After about three months, Kenny said, she began to see another side to Leinbach, then a 17-year-old senior from a nearby high school. He wanted to be around her all the time, tried to isolate her from her parents and girlfriends and became wildly jealous, she said.

“The first time he pushed me,” she said, “I didn’t think anything of it--a lot of guys push girls.” The first time he hit her, the slap “was hard enough to leave a red mark on my face, hard enough to make me cry,” she said. After that first blow, she said, he cried and apologized and she forgave him. The pattern was set.

As the violence escalated, Kenny said, he hit her in the arms and face. What precipitated the blows usually was his suspicion that she was flirting with the only people he would let her be around--his friends, she said.

Advertisement

“Most of the time, I would look at the floor and say nothing--I just tried so hard never to give him a reason to hit me,” she recalled.

When her parents asked about the welts and bruises, Kenny said, she told them she had fallen over some furniture or been in a car accident. She also was sneaking out of the house at night to sleep with Leinbach in a van he would park nearby.

Her parents, meanwhile, were growing increasingly upset about the relationship but felt helpless to stop it.

“Every time I confronted her about the bruises, she told me a lie,” said Kenny’s mother, Billie Kenny.

The final incident occurred on Christmas eve. Kenny and Leinbach were in the parking lot of a local pool hall when some boys made a crude comment to Kenny. Upon hearing it, Leinbach became incensed and attacked Kenny.

The assault, which took place inside Leinbach’s van, “was the most brutal beating I have ever seen, short of ones that lead to a death,” said William Mulford, the Anne Arundel County assistant state’s attorney who handled the case.

Advertisement

She never went back to him after that.

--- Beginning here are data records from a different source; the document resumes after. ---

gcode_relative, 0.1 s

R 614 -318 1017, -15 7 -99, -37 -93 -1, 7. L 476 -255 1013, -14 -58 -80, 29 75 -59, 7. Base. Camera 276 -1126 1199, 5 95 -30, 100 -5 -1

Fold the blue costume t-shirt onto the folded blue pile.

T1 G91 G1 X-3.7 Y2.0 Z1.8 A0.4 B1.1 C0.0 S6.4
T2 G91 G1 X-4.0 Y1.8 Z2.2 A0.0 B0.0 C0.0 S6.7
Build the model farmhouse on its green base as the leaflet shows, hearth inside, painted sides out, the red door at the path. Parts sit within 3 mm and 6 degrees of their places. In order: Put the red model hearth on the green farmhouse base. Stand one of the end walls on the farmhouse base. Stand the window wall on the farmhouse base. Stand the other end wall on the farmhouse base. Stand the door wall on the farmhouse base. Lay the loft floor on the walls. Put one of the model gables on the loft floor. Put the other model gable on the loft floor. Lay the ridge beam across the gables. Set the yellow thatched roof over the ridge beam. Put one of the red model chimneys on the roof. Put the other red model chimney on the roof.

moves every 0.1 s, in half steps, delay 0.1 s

Leinbach was found guilty of one count of assault and battery in that case. He also pleaded guilty to assault and battery in another incident earlier in the fall in which he beat and choked her. In mid-August he was sentenced to three years in prison, all but 18 months suspended, and five years’ probation. He cannot contact Kenny, and must complete any recommended counseling.

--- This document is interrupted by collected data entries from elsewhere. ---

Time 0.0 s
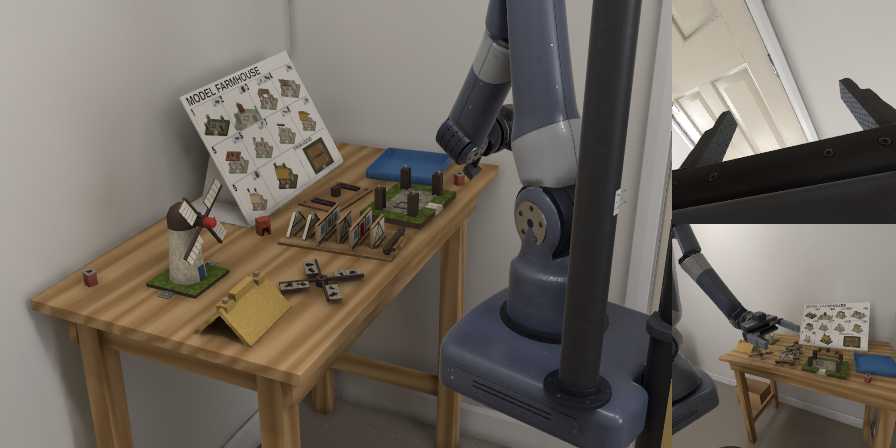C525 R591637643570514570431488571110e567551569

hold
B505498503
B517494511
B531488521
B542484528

Kenny said she doesn’t like to speculate on why she stayed with Leinbach for three years: “I just tell myself I learned from it.”

*

Garry Leinbach’s description of their relationship is quite different. Although admitting that he has a problem with his temper and sometimes resorted to violence, he blamed Kenny for inciting him.

“Psychological abuse can leave scars too, you know,” he said.

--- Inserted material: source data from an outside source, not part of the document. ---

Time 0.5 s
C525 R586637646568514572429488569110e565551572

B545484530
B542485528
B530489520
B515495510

“She knew how to press all my buttons,” Leinbach, 20, said in a telephone interview before he was sentenced. “She wanted to be hit. Something wasn’t right (to her) unless she was hit.”

He described their relationship as a battle for control: “Some weeks, she’d be on top of the relationship; other weeks, I’d be on top.”

Leinbach claimed that Kenny was “promiscuous” and that she “lied, cheated on me and stole from me.” (Kenny strongly denied those accusations.) Reacting to her behavior, he said, “I might have slapped her some, but not with a closed fist.”

Advertisement

At times, Leinbach made an effort to stress that he is taking responsibility for his actions.

“I want people to know I’m seeking help, I definitely regret it now,” he said. “I’m sorry and I really apologize to the entire United States.

“I’ve got to learn, when I get angry, to walk out of the room,” he said.

As for the Christmas eve incident, Leinbach said he remembers little because he had had 10 drinks and taken Xanax, a tranquilizer: “I haven’t even seen the pictures (of Kenny’s injuries). I don’t think I want to see them.”